Other forms of help have the basic attitude of this is what life is and this is how my perspective/program/technique is going to help you. In my opinion, the legitimacy of something like a self-help program is compromised by its insistence that the same thing—whatever it is—will work for everyone. Therapy does not insist on one worldview because it understands that a new approach is needed for each client. While basic structures exist as a matter of logistical necessity (i.e., the therapist must insist on a session duration, otherwise things would get chaotic), much is flexible. The therapy is always being updated based on what the client needs.
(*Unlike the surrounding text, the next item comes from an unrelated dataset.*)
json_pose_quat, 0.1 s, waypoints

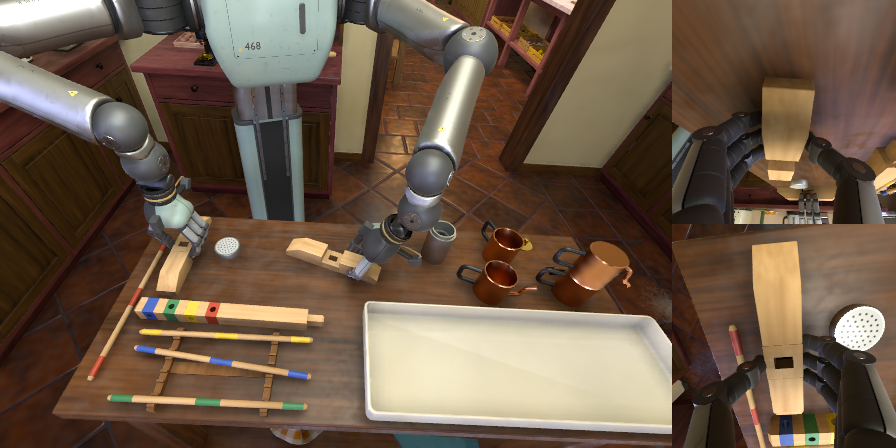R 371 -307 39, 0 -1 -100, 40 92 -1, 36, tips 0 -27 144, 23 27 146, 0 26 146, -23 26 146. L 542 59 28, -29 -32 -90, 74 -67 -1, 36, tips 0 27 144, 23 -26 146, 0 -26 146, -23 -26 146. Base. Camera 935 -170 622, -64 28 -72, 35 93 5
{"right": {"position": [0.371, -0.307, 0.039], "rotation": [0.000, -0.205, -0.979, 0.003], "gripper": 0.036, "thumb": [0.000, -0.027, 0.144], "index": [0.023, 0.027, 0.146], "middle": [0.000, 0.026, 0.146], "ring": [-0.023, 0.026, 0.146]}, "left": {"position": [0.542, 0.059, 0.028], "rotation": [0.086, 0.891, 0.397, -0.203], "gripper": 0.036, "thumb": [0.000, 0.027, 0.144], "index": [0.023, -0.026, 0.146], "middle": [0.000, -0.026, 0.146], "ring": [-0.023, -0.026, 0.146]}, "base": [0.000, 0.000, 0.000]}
So, the basic question is whether you are going to bring your reality to the client or the client is going to bring their reality to you. Whoever is bringing the reality is doing most of the explaining, conducting, exploring. To me, it seems disingenuous to tell people what life is or how to live it. I’m okay with my dentist being the expert on my teeth, my accountant being an expert on my taxes, and my mechanic being an expert on my car, but I’m not okay with anyone being an expert on my past and future, my potential, my opinions, the nature of my relationships, or anything else that comprises my subjective experience. The therapist is only an expert on the way those things are explored and eventually resolved.

Of course, it is impossible for me not to bring a certain degree of my own reality to the room—hidden even in the questions I ask—but the most important thing is the overall attitude. Am I going to allow the client to be an expert in his or her own reality, or am I—“the professional”—going to take that over?